Девушка передернула плечами, но отрешенно кивнула.
— Смотри сюда. И слушай меня.
Он указал пальцем в потолок. Взор девушки послушно перебежал вслед.
— Ты сейчас уснешь и будешь слышать только меня. Веки потяжелели. Спи!
Зрители, хоть убей, не ощущали ни малейшего стариковского влияния. А девушка? Глаза закрылись, голова опустилась, тело качнулось вперед. В самом деле заснула?
— Тебя мучит человек?
— Да.
— Это мужчина, твой знакомый? Твой парень?
— Да.
— Ты веришь мне, как себе. Ответь, что у вас случилось?
— Я не могу того, что он от меня хочет. А без этого человека тоже не могу…

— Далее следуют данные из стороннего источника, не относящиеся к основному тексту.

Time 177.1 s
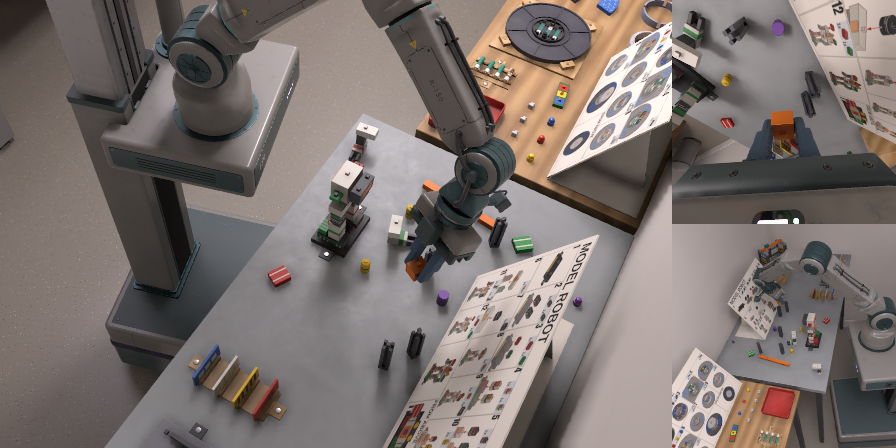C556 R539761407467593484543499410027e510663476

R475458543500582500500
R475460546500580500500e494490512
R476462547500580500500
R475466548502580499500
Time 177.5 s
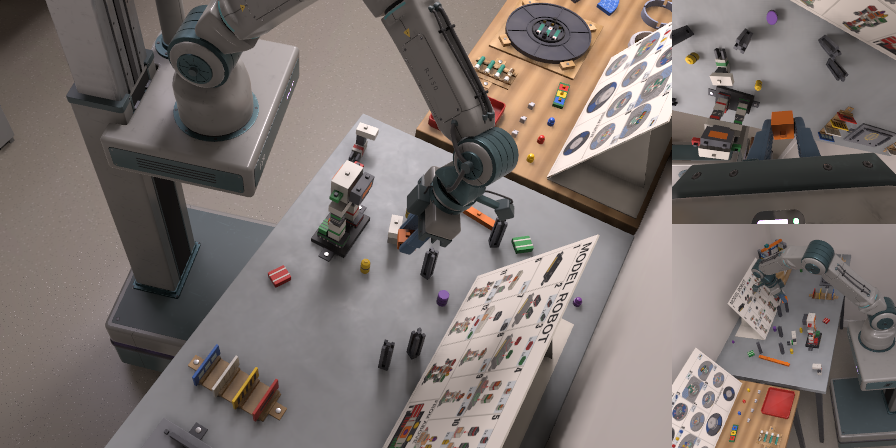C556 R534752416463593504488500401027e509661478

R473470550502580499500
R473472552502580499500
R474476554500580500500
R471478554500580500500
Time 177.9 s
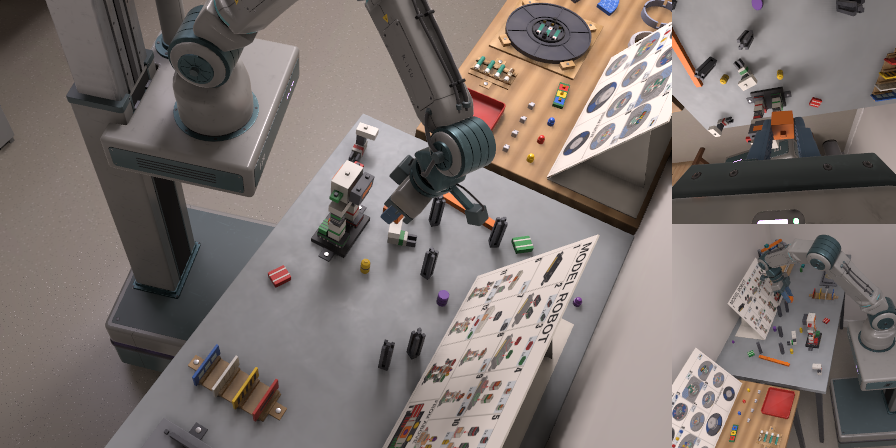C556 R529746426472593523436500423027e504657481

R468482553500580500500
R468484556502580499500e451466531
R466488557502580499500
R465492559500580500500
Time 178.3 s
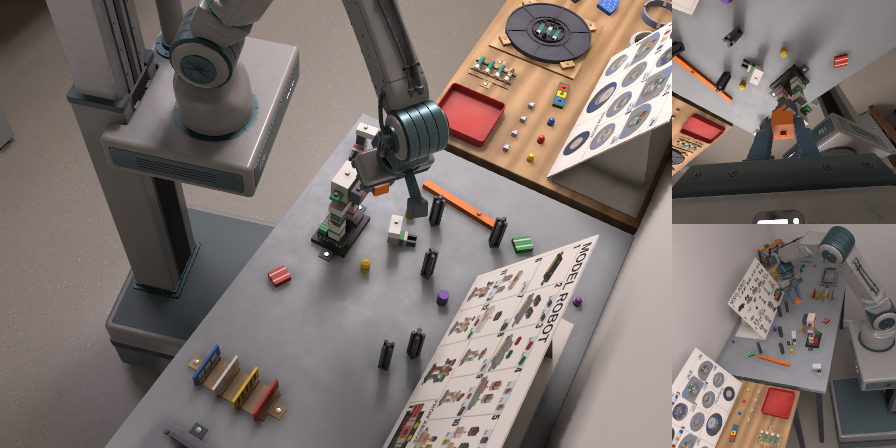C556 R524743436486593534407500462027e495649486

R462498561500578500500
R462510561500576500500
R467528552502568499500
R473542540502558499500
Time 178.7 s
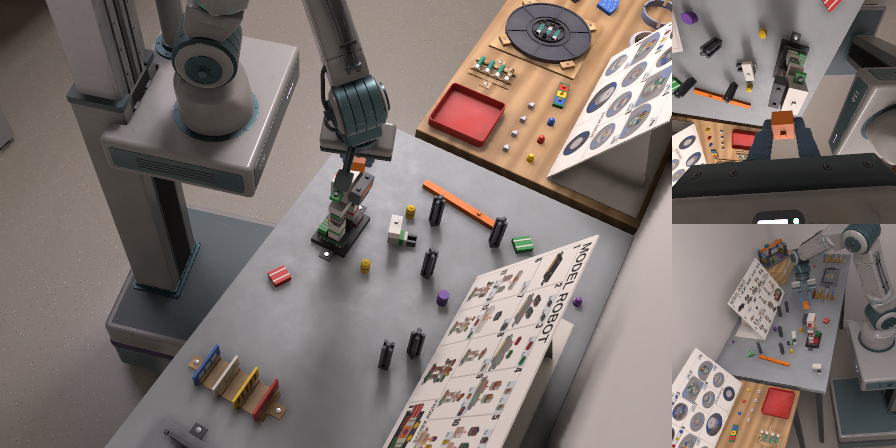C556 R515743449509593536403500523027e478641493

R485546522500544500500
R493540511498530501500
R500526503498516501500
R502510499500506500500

Услышав последнюю реплику, мужчина скептически повел бровями. Женщина просто увлеклась процессом, забыв обо всем. А старик погладил девушку по руке, потом взялся повыше ее запястья и продолжал доверительно:
— Все правильно, дочка, все правильно. Ты уже сама все решила и решила верно. Уехала от него и жди, слушай себя. Не выдержишь, вернешься — значит, судьба, и все обязательно само собой сложится. А не вернешься к нему, то он тебе и не нужен. Запомни и себя не мучь. А остальной разговор наш забудь. Глубокий вдох. Раз, два, три, проснись!
Подопытная очнулась. И, заметив на себе откровенно изучающие взгляды, вышла.
— Некрасиво все получилось, — заметил мужчина. — К тому же гипноз — малоизученная сфера психической деятельности. И вообще, пока на себе не испытаю, честно говоря, не поверю.
— Я уже толковал, — устало возмутился старец. — У тебя веры в меня совсем нет, а у нее шибко много. Не получится.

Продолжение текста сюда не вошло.